近藤日出造(こんどう ひでぞう)1908年~1979年
漫画家。現在の千曲市稲荷山に生まれる。本名は秀蔵。生家は、衣料品・雑貨商を営み、6人兄弟の次男。洋服の空き箱に熱した火鉢をあてて焦がし、絵を描いていたところ、父親から絵を投稿するよう勧められる。『朝日新聞』に入賞し3円をもらう。そこで、上京し、東京美術学校を目指すも、中学校を出ていないため受験資格がないことが判明。後年の負けず嫌いの性格はこの頃から養われた。叔父の親戚に宮尾しげをがおり、「一平塾」に入る。ここで、後の同志となる、横山隆一や杉浦幸雄と出会う。あごがでかいことが、トレードマーク。『東京パック』(第四次)でプロデビュー。1932年「新漫畫派集團」の決起人メンバーのひとり。その後、さまざまな団体の創設に関わる。政治風刺漫画の名手。戦後の二科展漫画部創設時には、横山隆一、清水昆と一緒に選出される。戦後は、対談のホストとしてテレビなどでも名が知られる。1964年には、「日本漫画家協会」初代理事長に。1974年には、漫画家として初めて、横山隆一とともに紫綬褒章を受章。1979年、肺炎のため、江古田病院で亡くなる。

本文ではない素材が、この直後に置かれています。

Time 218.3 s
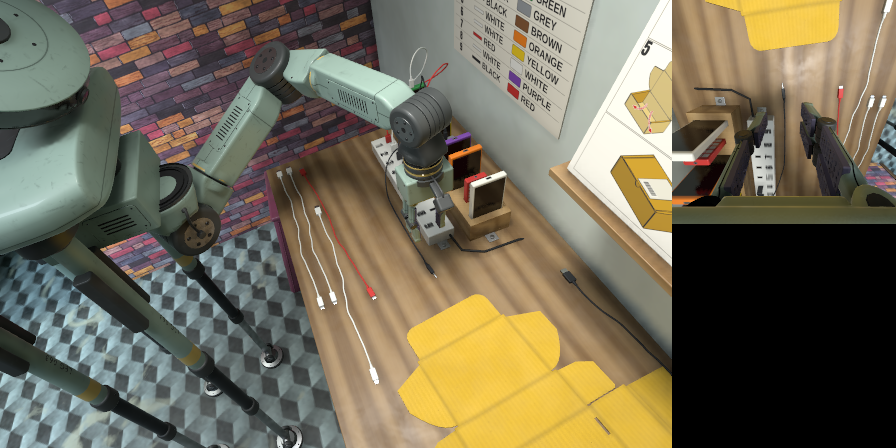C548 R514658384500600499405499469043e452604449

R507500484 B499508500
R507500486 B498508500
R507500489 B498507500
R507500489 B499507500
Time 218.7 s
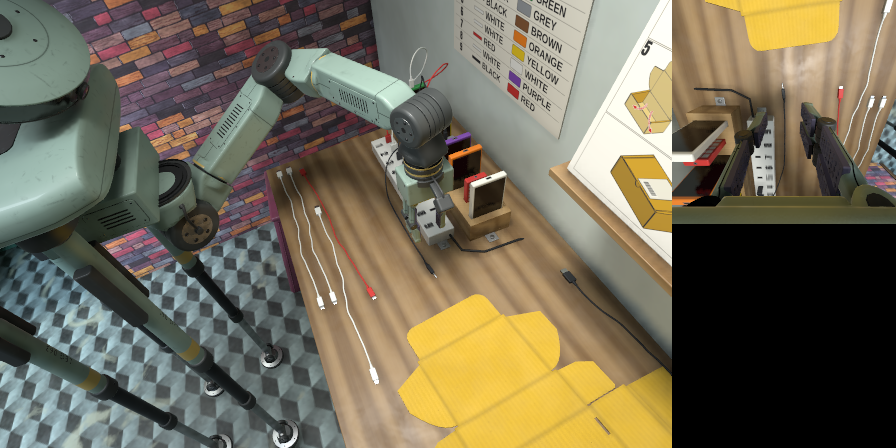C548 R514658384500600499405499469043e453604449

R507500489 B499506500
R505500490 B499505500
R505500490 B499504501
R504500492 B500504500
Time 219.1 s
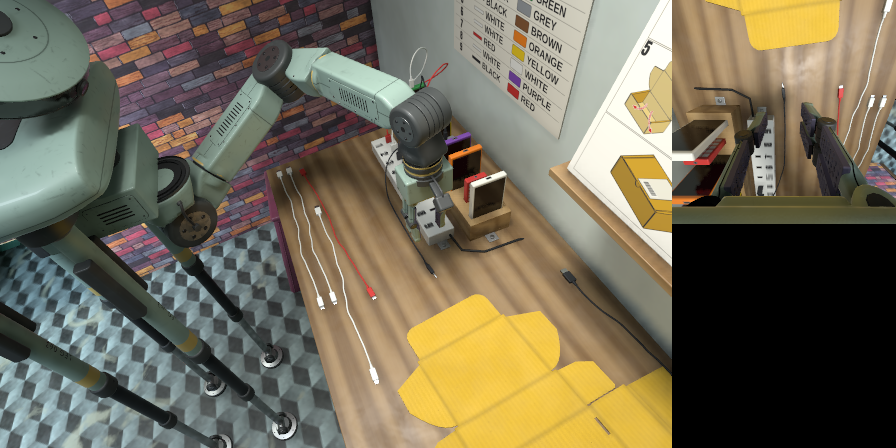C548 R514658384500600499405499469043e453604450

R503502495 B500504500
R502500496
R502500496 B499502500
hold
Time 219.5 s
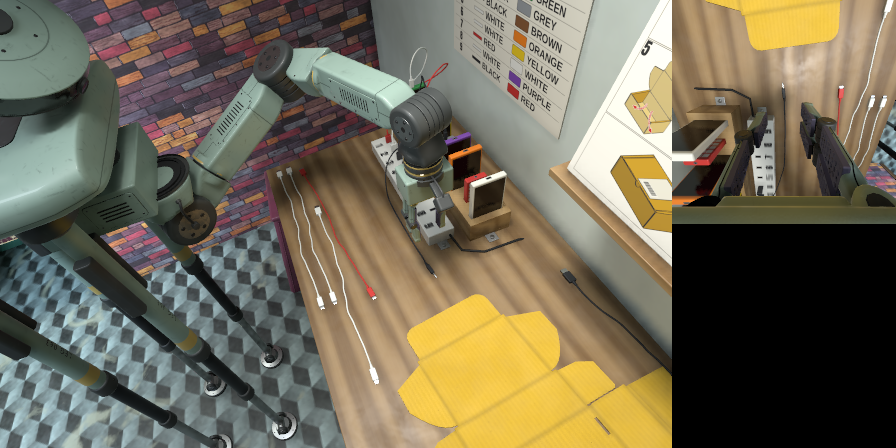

横山隆一(よこやま りゅういち)1909年~2001年
漫画家。高知県高知市に生まれ。実家は生糸問屋。相場の変動で横山一家は没落する。背が低いことが、一生のコンプレックスだった。隆一は、東京美術学校(現・東京藝術大学)を目指したが失敗し、川端龍子学校で学ぶ。同郷で高村光雲の弟子である本山白雲から漫画家になるよう勧められ、漫画家の道に。凹天の弟子である黒沢はじめは投書仲間で、一緒に漫画論を戦わせながら、漫画の腕を磨いた。1932年、近藤日出造や杉浦幸雄などとともに「新漫畫派集団」の決起人メンバーのひとりとなる。あだ名は、きたない話ばかりするので「ウン隆」。同期の漫画家からも一目置かれた、戦前から戦後にかけて、ナンセンス漫画のトップランナー。妹の英子が、近藤日出造の最初の妻。その縁もあり、疎開先は長野県更埴市(現。篠ノ井市)。1936年から『東京朝日新聞』で連載し始めた『江戸っ子鍵ちゃん』の脇役だった「フクちゃん」が人気が出て、「フクちゃん」が主役に。近藤日出造、杉浦幸雄とともに、さまざまな団体や雑誌の創刊に関わる。弟の横山泰三も漫画家として知られる。受賞多数。また、アニメーションの分野でも、1955年に『おんぶおばけ』を制作するなど、さまざまな功績がある。その試写会には、大仏次郎、小林秀雄、三島由紀夫、高峰秀子が訪れるなど、交流関係の広さでも知られた。珍品のコレクターとしても有名。1974年には、漫画家として初めて、近藤日出造とともに紫綬褒章を受章。アニメーションの分野では、ブルーリボン賞や毎日映画コンクール将を受賞。脳梗塞のため鎌倉市で亡くなる。遺品の数々、そして交流範囲の広さは、現在、横山隆一まんが記念館で見ることができる。